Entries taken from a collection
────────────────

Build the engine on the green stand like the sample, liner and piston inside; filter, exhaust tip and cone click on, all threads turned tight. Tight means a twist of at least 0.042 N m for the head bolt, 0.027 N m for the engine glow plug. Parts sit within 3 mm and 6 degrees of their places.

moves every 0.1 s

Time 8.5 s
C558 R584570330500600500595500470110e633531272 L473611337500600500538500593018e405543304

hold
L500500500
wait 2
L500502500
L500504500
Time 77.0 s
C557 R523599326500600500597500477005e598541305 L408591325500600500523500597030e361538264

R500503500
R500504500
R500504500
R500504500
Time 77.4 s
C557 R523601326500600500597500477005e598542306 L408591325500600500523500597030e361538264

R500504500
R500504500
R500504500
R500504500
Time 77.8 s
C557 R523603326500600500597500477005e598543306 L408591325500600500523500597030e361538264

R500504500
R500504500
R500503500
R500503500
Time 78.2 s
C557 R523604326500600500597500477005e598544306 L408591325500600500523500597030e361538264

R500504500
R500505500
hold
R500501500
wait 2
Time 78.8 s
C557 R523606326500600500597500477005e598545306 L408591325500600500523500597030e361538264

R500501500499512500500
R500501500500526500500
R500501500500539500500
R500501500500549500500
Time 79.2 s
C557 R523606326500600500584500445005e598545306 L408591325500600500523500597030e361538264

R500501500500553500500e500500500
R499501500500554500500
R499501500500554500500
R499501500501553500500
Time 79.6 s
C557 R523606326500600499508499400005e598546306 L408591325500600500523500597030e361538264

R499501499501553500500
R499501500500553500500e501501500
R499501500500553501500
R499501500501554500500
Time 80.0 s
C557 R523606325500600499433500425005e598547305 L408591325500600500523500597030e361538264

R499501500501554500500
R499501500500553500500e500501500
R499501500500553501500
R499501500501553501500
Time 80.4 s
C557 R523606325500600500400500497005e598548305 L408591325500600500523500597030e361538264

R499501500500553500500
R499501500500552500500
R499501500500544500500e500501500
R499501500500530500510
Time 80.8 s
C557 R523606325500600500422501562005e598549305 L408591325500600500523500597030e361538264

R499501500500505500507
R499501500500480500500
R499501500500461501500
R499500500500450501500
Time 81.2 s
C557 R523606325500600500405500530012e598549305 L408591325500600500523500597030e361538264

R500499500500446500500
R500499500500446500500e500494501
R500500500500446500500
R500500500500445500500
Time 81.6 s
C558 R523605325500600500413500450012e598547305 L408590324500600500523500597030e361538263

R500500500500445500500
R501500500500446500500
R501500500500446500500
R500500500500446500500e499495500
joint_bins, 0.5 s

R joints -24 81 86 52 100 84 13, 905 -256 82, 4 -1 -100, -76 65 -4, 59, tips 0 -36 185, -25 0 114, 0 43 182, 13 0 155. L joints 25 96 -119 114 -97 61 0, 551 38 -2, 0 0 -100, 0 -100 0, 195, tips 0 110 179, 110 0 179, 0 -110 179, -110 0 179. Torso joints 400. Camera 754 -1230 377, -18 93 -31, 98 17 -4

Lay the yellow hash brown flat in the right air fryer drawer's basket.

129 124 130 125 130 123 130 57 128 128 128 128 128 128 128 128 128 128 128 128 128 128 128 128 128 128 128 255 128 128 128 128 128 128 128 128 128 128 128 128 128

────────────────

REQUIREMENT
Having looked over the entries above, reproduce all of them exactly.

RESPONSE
Build the engine on the green stand like the sample, liner and piston inside; filter, exhaust tip and cone click on, all threads turned tight. Tight means a twist of at least 0.042 N m for the head bolt, 0.027 N m for the engine glow plug. Parts sit within 3 mm and 6 degrees of their places.

moves every 0.1 s

Time 8.5 s
C558 R584570330500600500595500470110e633531272 L473611337500600500538500593018e405543304

hold
L500500500
wait 2
L500502500
L500504500
Time 77.0 s
C557 R523599326500600500597500477005e598541305 L408591325500600500523500597030e361538264

R500503500
R500504500
R500504500
R500504500
Time 77.4 s
C557 R523601326500600500597500477005e598542306 L408591325500600500523500597030e361538264

R500504500
R500504500
R500504500
R500504500
Time 77.8 s
C557 R523603326500600500597500477005e598543306 L408591325500600500523500597030e361538264

R500504500
R500504500
R500503500
R500503500
Time 78.2 s
C557 R523604326500600500597500477005e598544306 L408591325500600500523500597030e361538264

R500504500
R500505500
hold
R500501500
wait 2
Time 78.8 s
C557 R523606326500600500597500477005e598545306 L408591325500600500523500597030e361538264

R500501500499512500500
R500501500500526500500
R500501500500539500500
R500501500500549500500
Time 79.2 s
C557 R523606326500600500584500445005e598545306 L408591325500600500523500597030e361538264

R500501500500553500500e500500500
R499501500500554500500
R499501500500554500500
R499501500501553500500
Time 79.6 s
C557 R523606326500600499508499400005e598546306 L408591325500600500523500597030e361538264

R499501499501553500500
R499501500500553500500e501501500
R499501500500553501500
R499501500501554500500
Time 80.0 s
C557 R523606325500600499433500425005e598547305 L408591325500600500523500597030e361538264

R499501500501554500500
R499501500500553500500e500501500
R499501500500553501500
R499501500501553501500
Time 80.4 s
C557 R523606325500600500400500497005e598548305 L408591325500600500523500597030e361538264

R499501500500553500500
R499501500500552500500
R499501500500544500500e500501500
R499501500500530500510
Time 80.8 s
C557 R523606325500600500422501562005e598549305 L408591325500600500523500597030e361538264

R499501500500505500507
R499501500500480500500
R499501500500461501500
R499500500500450501500
Time 81.2 s
C557 R523606325500600500405500530012e598549305 L408591325500600500523500597030e361538264

R500499500500446500500
R500499500500446500500e500494501
R500500500500446500500
R500500500500445500500
Time 81.6 s
C558 R523605325500600500413500450012e598547305 L408590324500600500523500597030e361538263

R500500500500445500500
R501500500500446500500
R501500500500446500500
R500500500500446500500e499495500
joint_bins, 0.5 s

R joints -24 81 86 52 100 84 13, 905 -256 82, 4 -1 -100, -76 65 -4, 59, tips 0 -36 185, -25 0 114, 0 43 182, 13 0 155. L joints 25 96 -119 114 -97 61 0, 551 38 -2, 0 0 -100, 0 -100 0, 195, tips 0 110 179, 110 0 179, 0 -110 179, -110 0 179. Torso joints 400. Camera 754 -1230 377, -18 93 -31, 98 17 -4

Lay the yellow hash brown flat in the right air fryer drawer's basket.

129 124 130 125 130 123 130 57 128 128 128 128 128 128 128 128 128 128 128 128 128 128 128 128 128 128 128 255 128 128 128 128 128 128 128 128 128 128 128 128 128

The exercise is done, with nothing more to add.